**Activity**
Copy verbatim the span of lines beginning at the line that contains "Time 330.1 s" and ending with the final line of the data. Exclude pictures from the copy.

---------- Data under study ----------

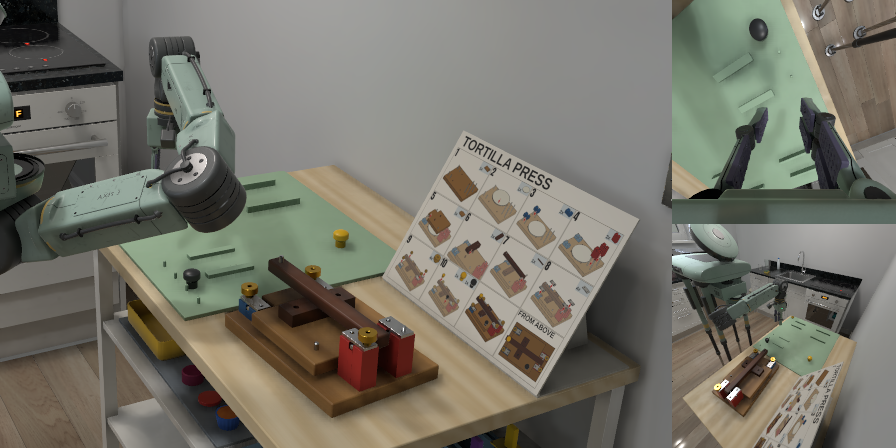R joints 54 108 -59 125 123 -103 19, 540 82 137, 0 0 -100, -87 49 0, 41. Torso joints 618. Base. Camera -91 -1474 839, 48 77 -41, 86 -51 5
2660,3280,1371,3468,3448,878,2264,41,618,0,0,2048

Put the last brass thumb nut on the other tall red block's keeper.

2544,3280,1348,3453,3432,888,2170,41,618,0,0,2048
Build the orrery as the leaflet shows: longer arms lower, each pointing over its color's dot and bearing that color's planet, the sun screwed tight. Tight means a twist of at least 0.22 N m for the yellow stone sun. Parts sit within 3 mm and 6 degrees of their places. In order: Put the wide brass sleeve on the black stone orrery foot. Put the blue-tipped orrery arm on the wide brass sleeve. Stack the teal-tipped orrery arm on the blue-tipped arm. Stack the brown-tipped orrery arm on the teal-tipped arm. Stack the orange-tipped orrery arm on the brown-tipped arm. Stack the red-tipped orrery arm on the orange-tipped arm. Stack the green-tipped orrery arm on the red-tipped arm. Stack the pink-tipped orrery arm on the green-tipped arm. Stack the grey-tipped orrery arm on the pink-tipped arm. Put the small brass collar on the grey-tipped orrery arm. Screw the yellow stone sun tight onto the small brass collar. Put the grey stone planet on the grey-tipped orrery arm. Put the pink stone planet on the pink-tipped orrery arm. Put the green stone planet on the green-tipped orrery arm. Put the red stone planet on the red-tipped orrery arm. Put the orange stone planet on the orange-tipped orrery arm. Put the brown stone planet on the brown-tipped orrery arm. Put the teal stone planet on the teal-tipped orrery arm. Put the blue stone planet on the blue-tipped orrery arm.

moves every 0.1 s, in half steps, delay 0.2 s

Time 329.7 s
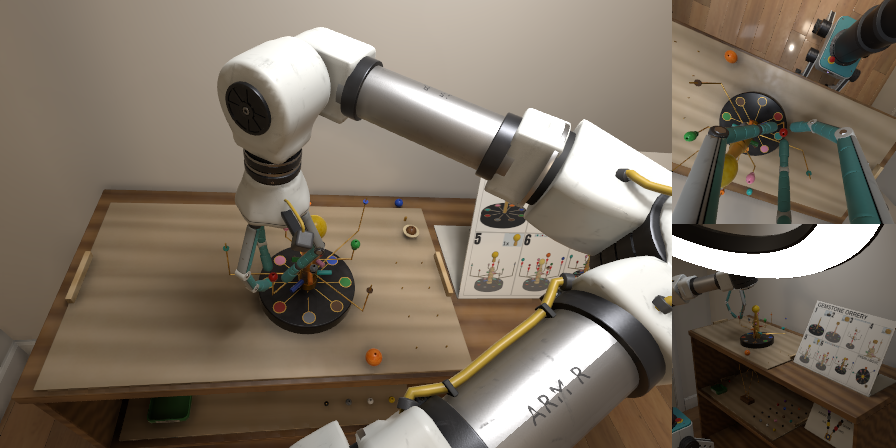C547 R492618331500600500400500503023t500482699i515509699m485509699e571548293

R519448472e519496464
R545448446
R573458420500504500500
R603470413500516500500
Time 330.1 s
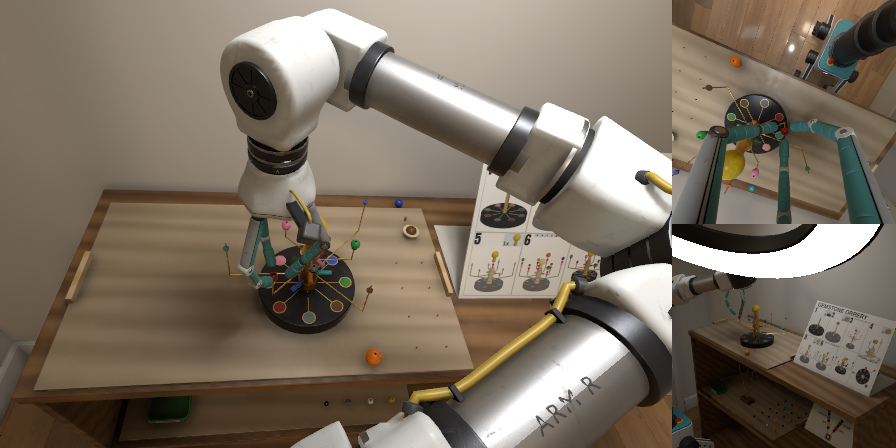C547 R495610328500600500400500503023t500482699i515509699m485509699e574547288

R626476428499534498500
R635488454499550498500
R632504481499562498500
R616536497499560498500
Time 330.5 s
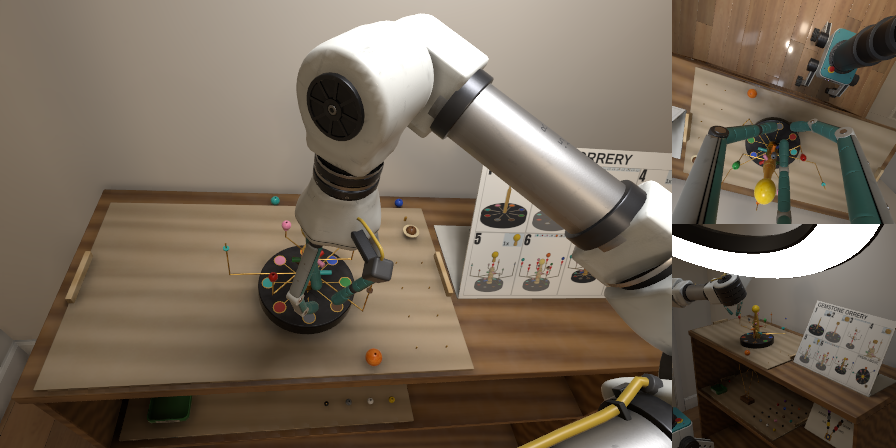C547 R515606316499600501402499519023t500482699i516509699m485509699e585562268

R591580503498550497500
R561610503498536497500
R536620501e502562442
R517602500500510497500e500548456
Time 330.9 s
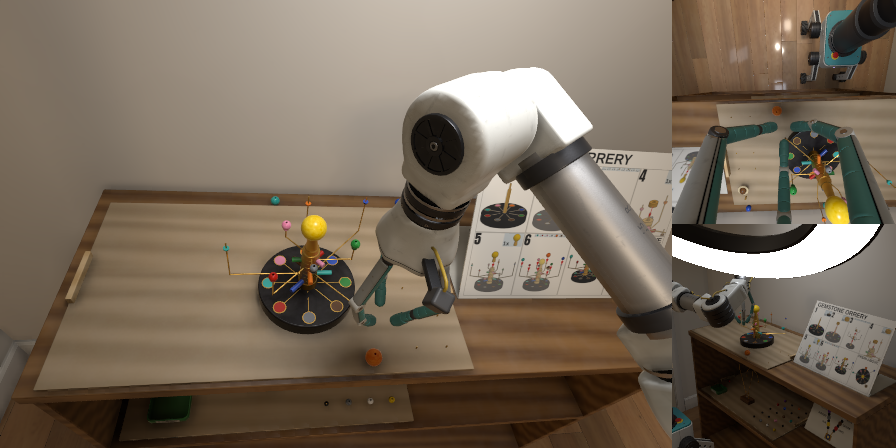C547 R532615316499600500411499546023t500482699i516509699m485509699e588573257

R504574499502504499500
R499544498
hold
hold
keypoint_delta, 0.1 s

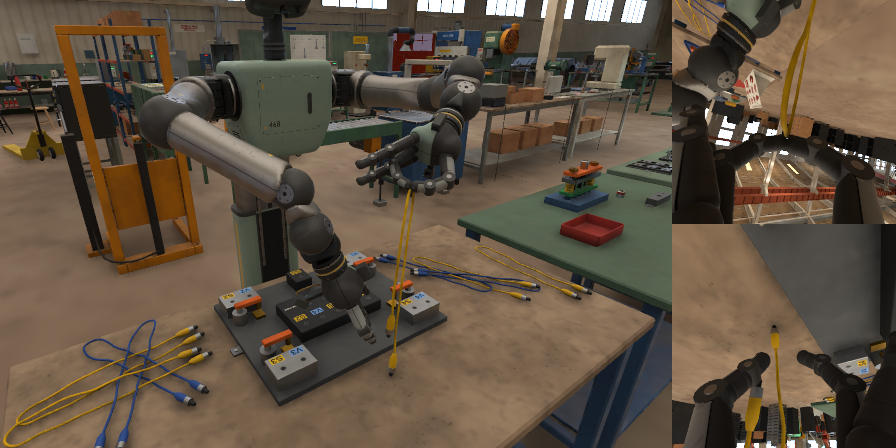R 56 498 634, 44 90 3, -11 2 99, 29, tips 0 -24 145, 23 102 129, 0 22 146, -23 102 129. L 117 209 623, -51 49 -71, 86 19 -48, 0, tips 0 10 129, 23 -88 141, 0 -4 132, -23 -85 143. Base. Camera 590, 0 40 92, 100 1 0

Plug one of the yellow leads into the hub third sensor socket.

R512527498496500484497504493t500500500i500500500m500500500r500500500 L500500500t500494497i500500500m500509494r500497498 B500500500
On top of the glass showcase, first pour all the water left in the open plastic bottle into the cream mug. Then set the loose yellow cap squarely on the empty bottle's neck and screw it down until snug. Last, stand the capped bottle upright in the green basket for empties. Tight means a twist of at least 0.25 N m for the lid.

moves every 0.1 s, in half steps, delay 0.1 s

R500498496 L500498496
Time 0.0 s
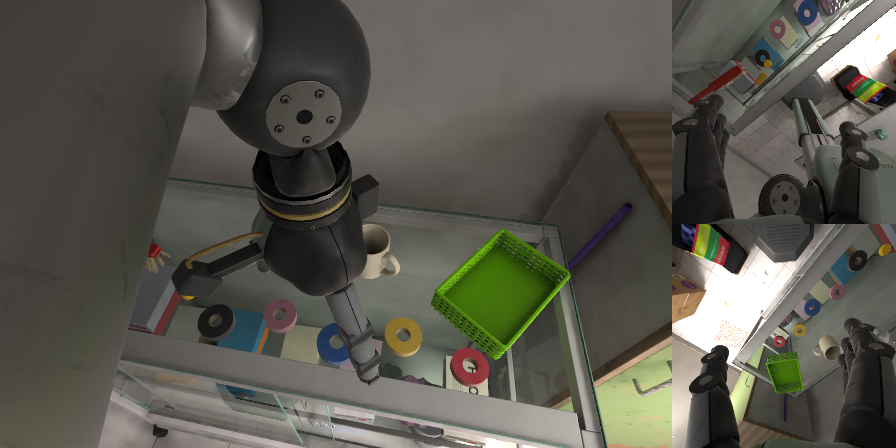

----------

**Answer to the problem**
Time 330.1 s
C547 R495610328500600500400500503023t500482699i515509699m485509699e574547288

R626476428499534498500
R635488454499550498500
R632504481499562498500
R616536497499560498500
Time 330.5 s
C547 R515606316499600501402499519023t500482699i516509699m485509699e585562268

R591580503498550497500
R561610503498536497500
R536620501e502562442
R517602500500510497500e500548456
Time 330.9 s
C547 R532615316499600500411499546023t500482699i516509699m485509699e588573257

R504574499502504499500
R499544498
hold
hold
keypoint_delta, 0.1 s

R 56 498 634, 44 90 3, -11 2 99, 29, tips 0 -24 145, 23 102 129, 0 22 146, -23 102 129. L 117 209 623, -51 49 -71, 86 19 -48, 0, tips 0 10 129, 23 -88 141, 0 -4 132, -23 -85 143. Base. Camera 590, 0 40 92, 100 1 0

Plug one of the yellow leads into the hub third sensor socket.

R512527498496500484497504493t500500500i500500500m500500500r500500500 L500500500t500494497i500500500m500509494r500497498 B500500500
On top of the glass showcase, first pour all the water left in the open plastic bottle into the cream mug. Then set the loose yellow cap squarely on the empty bottle's neck and screw it down until snug. Last, stand the capped bottle upright in the green basket for empties. Tight means a twist of at least 0.25 N m for the lid.

moves every 0.1 s, in half steps, delay 0.1 s

R500498496 L500498496
Time 0.0 s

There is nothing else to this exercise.